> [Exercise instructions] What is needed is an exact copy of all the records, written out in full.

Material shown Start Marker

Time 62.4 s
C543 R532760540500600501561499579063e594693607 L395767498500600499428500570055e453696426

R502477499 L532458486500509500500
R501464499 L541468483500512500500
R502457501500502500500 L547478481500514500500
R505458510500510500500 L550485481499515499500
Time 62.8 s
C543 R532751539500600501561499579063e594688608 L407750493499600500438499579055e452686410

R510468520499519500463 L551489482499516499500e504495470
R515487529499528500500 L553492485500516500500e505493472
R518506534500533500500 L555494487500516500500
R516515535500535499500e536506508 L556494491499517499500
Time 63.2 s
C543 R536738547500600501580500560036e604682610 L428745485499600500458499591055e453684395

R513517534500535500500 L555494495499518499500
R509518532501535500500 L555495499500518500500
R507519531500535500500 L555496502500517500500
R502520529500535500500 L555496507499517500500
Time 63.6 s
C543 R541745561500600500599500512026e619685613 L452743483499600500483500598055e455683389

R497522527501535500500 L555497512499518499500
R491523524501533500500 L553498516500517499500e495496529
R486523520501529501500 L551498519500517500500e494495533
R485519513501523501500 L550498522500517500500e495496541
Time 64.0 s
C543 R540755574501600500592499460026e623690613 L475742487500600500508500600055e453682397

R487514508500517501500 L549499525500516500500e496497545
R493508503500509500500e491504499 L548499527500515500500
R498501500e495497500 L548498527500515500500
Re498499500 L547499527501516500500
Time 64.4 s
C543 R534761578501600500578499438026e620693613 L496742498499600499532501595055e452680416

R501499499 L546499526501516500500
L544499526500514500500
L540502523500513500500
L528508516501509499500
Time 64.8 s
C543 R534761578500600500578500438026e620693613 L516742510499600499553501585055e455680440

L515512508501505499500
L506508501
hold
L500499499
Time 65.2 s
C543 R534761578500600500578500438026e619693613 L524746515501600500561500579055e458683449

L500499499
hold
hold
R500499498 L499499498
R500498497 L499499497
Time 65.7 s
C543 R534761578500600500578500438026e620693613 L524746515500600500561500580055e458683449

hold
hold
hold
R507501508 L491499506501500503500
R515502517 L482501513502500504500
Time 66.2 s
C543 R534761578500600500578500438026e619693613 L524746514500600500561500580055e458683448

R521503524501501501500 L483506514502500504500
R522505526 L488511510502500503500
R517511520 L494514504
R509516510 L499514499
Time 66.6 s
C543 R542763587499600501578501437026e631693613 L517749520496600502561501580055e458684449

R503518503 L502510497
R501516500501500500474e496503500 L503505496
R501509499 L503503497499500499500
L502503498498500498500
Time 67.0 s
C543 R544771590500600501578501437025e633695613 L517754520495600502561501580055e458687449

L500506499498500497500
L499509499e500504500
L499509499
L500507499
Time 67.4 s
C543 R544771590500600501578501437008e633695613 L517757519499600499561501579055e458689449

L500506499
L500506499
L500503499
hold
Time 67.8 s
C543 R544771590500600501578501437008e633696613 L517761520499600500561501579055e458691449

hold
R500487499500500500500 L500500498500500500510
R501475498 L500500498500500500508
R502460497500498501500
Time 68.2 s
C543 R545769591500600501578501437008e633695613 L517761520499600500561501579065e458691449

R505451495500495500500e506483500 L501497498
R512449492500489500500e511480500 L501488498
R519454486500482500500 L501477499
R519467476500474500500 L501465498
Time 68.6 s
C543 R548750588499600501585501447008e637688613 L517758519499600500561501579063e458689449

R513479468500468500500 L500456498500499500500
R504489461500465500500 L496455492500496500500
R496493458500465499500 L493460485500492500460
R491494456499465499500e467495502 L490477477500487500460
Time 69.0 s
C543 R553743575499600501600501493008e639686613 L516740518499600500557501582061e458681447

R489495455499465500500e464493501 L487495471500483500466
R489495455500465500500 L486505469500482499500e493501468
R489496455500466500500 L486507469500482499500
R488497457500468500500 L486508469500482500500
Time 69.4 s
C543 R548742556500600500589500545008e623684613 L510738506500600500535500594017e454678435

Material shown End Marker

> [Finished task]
Time 62.4 s
C543 R532760540500600501561499579063e594693607 L395767498500600499428500570055e453696426

R502477499 L532458486500509500500
R501464499 L541468483500512500500
R502457501500502500500 L547478481500514500500
R505458510500510500500 L550485481499515499500
Time 62.8 s
C543 R532751539500600501561499579063e594688608 L407750493499600500438499579055e452686410

R510468520499519500463 L551489482499516499500e504495470
R515487529499528500500 L553492485500516500500e505493472
R518506534500533500500 L555494487500516500500
R516515535500535499500e536506508 L556494491499517499500
Time 63.2 s
C543 R536738547500600501580500560036e604682610 L428745485499600500458499591055e453684395

R513517534500535500500 L555494495499518499500
R509518532501535500500 L555495499500518500500
R507519531500535500500 L555496502500517500500
R502520529500535500500 L555496507499517500500
Time 63.6 s
C543 R541745561500600500599500512026e619685613 L452743483499600500483500598055e455683389

R497522527501535500500 L555497512499518499500
R491523524501533500500 L553498516500517499500e495496529
R486523520501529501500 L551498519500517500500e494495533
R485519513501523501500 L550498522500517500500e495496541
Time 64.0 s
C543 R540755574501600500592499460026e623690613 L475742487500600500508500600055e453682397

R487514508500517501500 L549499525500516500500e496497545
R493508503500509500500e491504499 L548499527500515500500
R498501500e495497500 L548498527500515500500
Re498499500 L547499527501516500500
Time 64.4 s
C543 R534761578501600500578499438026e620693613 L496742498499600499532501595055e452680416

R501499499 L546499526501516500500
L544499526500514500500
L540502523500513500500
L528508516501509499500
Time 64.8 s
C543 R534761578500600500578500438026e620693613 L516742510499600499553501585055e455680440

L515512508501505499500
L506508501
hold
L500499499
Time 65.2 s
C543 R534761578500600500578500438026e619693613 L524746515501600500561500579055e458683449

L500499499
hold
hold
R500499498 L499499498
R500498497 L499499497
Time 65.7 s
C543 R534761578500600500578500438026e620693613 L524746515500600500561500580055e458683449

hold
hold
hold
R507501508 L491499506501500503500
R515502517 L482501513502500504500
Time 66.2 s
C543 R534761578500600500578500438026e619693613 L524746514500600500561500580055e458683448

R521503524501501501500 L483506514502500504500
R522505526 L488511510502500503500
R517511520 L494514504
R509516510 L499514499
Time 66.6 s
C543 R542763587499600501578501437026e631693613 L517749520496600502561501580055e458684449

R503518503 L502510497
R501516500501500500474e496503500 L503505496
R501509499 L503503497499500499500
L502503498498500498500
Time 67.0 s
C543 R544771590500600501578501437025e633695613 L517754520495600502561501580055e458687449

L500506499498500497500
L499509499e500504500
L499509499
L500507499
Time 67.4 s
C543 R544771590500600501578501437008e633695613 L517757519499600499561501579055e458689449

L500506499
L500506499
L500503499
hold
Time 67.8 s
C543 R544771590500600501578501437008e633696613 L517761520499600500561501579055e458691449

hold
R500487499500500500500 L500500498500500500510
R501475498 L500500498500500500508
R502460497500498501500
Time 68.2 s
C543 R545769591500600501578501437008e633695613 L517761520499600500561501579065e458691449

R505451495500495500500e506483500 L501497498
R512449492500489500500e511480500 L501488498
R519454486500482500500 L501477499
R519467476500474500500 L501465498
Time 68.6 s
C543 R548750588499600501585501447008e637688613 L517758519499600500561501579063e458689449

R513479468500468500500 L500456498500499500500
R504489461500465500500 L496455492500496500500
R496493458500465499500 L493460485500492500460
R491494456499465499500e467495502 L490477477500487500460
Time 69.0 s
C543 R553743575499600501600501493008e639686613 L516740518499600500557501582061e458681447

R489495455499465500500e464493501 L487495471500483500466
R489495455500465500500 L486505469500482499500e493501468
R489496455500466500500 L486507469500482499500
R488497457500468500500 L486508469500482500500
Time 69.4 s
C543 R548742556500600500589500545008e623684613 L510738506500600500535500594017e454678435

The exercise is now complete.